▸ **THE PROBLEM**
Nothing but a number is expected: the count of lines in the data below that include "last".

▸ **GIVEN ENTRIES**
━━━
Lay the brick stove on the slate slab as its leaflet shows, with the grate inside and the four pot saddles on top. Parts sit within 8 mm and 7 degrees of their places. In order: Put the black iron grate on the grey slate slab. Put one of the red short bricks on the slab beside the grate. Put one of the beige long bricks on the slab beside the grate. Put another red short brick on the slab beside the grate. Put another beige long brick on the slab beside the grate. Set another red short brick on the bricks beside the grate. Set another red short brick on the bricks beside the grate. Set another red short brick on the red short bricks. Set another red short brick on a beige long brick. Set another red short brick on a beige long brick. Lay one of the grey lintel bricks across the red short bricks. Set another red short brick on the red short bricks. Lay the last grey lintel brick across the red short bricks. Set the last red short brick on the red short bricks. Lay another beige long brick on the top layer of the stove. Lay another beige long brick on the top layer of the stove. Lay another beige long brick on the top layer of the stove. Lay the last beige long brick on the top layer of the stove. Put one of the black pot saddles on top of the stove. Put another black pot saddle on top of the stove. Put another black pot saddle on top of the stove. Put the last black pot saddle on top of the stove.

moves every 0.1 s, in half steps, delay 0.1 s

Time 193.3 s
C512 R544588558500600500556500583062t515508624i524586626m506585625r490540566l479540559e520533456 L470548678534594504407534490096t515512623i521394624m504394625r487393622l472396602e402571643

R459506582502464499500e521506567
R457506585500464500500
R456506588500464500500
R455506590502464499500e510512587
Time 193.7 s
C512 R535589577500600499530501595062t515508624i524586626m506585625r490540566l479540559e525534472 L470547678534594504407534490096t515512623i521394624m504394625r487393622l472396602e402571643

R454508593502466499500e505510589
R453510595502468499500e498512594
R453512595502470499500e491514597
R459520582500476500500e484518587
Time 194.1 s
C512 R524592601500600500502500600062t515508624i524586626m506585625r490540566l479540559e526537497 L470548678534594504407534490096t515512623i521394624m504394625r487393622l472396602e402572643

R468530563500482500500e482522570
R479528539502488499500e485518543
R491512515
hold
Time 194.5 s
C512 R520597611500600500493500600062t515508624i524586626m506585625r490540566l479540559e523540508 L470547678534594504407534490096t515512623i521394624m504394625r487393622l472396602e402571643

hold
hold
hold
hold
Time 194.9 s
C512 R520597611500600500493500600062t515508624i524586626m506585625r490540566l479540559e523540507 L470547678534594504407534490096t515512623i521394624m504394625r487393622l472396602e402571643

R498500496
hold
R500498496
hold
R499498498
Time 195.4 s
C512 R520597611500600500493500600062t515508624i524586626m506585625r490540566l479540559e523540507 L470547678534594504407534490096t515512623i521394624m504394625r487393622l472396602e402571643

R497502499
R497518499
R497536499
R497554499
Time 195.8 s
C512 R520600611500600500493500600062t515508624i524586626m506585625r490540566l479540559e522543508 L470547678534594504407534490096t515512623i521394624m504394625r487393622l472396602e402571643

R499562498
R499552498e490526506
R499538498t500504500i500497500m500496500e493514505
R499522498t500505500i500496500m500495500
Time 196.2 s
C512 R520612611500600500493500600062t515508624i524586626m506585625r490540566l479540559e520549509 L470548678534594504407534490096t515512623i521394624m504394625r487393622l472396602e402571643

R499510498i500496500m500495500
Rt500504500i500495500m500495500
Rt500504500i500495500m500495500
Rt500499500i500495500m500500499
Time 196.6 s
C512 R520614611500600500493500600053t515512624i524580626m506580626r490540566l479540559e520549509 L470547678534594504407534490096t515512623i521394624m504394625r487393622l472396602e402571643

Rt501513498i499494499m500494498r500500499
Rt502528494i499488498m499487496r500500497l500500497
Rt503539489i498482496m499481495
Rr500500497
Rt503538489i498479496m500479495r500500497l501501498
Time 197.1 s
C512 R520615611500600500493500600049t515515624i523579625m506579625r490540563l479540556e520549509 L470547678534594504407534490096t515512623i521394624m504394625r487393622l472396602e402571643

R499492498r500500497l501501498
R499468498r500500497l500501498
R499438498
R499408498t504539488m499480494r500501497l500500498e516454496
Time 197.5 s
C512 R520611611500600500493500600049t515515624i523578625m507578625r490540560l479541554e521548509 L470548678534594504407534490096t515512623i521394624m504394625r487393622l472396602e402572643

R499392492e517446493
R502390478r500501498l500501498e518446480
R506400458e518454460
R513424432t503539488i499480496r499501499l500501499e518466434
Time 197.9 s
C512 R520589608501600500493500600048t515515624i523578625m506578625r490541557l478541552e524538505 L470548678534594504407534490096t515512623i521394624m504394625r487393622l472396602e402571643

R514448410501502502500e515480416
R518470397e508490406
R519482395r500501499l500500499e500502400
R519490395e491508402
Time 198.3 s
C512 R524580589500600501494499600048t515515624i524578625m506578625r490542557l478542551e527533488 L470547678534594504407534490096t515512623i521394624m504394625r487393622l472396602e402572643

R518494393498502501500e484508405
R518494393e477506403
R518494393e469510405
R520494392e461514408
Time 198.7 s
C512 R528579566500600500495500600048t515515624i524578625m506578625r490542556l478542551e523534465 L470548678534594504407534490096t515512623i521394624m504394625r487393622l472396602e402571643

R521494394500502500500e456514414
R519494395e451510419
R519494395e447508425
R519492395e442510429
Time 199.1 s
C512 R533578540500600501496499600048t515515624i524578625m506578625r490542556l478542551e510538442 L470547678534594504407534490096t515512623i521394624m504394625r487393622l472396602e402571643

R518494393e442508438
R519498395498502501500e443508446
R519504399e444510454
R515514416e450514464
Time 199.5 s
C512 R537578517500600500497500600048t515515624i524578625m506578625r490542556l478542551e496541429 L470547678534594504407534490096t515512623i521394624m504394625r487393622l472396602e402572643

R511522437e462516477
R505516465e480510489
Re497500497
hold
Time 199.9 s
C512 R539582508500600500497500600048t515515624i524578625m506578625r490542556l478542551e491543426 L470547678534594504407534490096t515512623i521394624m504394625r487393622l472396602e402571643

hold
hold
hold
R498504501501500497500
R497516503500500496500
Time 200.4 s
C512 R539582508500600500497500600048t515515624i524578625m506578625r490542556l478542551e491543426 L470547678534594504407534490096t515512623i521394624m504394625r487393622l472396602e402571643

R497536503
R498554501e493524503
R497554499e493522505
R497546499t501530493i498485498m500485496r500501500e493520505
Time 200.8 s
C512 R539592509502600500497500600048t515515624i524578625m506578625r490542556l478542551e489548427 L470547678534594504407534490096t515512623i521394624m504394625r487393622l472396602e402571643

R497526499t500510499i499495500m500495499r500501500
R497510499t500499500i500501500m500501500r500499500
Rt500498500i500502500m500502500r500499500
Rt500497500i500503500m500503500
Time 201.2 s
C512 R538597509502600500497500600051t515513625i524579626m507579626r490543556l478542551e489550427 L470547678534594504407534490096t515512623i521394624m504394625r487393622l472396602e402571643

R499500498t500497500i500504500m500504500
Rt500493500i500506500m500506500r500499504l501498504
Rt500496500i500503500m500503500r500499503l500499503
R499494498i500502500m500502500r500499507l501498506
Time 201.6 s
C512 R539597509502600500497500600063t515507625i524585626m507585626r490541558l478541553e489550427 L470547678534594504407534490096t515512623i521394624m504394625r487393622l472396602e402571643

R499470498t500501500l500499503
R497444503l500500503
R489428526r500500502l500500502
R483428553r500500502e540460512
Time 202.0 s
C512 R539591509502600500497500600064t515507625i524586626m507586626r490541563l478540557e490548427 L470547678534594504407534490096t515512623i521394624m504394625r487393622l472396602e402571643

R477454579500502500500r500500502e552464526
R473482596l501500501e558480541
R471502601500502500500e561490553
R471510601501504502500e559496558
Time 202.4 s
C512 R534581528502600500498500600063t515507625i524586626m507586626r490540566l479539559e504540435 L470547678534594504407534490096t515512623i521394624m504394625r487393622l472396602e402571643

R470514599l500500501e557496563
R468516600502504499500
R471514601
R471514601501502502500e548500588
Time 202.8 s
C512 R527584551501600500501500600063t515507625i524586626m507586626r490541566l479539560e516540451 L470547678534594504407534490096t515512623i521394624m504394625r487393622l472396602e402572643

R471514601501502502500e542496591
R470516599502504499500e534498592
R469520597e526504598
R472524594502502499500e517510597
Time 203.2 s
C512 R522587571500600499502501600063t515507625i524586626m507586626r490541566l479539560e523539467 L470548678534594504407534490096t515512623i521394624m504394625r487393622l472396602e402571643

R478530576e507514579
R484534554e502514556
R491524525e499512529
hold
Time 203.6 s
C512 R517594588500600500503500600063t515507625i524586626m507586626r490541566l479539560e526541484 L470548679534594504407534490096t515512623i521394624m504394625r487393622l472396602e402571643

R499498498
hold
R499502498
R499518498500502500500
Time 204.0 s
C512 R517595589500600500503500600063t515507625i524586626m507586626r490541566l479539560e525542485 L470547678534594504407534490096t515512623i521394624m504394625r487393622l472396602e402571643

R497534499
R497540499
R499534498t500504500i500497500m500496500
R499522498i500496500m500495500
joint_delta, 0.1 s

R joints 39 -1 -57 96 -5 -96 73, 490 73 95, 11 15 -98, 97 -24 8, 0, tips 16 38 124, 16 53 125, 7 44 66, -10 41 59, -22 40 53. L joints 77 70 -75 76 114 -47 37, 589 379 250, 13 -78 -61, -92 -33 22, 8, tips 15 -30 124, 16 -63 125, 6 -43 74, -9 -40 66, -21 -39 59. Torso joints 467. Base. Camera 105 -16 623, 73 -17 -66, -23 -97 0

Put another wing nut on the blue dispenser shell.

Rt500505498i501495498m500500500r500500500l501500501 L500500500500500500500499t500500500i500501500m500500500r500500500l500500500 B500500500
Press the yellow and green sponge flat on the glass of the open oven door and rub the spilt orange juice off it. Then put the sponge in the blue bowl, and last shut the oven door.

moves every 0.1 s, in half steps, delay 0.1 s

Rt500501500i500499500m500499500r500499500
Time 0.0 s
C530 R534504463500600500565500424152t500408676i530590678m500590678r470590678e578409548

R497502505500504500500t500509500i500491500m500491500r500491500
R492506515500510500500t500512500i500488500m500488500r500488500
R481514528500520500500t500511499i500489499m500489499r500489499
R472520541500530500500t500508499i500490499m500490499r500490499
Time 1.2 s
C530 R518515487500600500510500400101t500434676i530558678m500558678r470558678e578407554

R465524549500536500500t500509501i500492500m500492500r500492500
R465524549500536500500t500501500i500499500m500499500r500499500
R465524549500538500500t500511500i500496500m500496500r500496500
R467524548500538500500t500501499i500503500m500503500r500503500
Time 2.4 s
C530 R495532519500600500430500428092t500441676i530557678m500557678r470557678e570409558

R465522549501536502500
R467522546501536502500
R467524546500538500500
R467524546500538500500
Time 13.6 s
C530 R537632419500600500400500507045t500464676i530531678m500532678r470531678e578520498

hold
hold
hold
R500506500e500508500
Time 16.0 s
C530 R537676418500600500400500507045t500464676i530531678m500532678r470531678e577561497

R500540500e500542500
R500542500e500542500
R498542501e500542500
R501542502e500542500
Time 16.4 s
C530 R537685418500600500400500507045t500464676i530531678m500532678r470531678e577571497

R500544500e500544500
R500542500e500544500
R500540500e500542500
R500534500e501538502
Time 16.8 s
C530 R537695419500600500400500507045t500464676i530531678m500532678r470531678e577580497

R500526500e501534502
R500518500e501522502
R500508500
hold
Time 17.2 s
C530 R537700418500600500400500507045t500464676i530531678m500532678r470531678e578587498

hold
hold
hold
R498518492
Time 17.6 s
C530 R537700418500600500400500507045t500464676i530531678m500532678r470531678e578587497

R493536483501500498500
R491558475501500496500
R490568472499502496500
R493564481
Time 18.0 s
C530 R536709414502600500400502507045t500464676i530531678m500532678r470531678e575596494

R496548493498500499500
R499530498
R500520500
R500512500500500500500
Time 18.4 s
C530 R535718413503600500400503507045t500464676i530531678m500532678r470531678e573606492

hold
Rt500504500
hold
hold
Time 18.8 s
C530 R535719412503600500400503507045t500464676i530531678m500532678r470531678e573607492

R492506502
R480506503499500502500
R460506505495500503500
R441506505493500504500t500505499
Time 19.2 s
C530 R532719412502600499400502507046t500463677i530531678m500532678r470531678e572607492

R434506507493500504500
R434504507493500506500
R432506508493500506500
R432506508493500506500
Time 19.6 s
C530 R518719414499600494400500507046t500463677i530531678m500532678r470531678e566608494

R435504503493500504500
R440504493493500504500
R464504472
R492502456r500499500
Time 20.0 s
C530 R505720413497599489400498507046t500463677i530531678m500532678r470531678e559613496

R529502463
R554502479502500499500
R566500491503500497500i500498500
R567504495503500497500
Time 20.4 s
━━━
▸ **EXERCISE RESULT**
2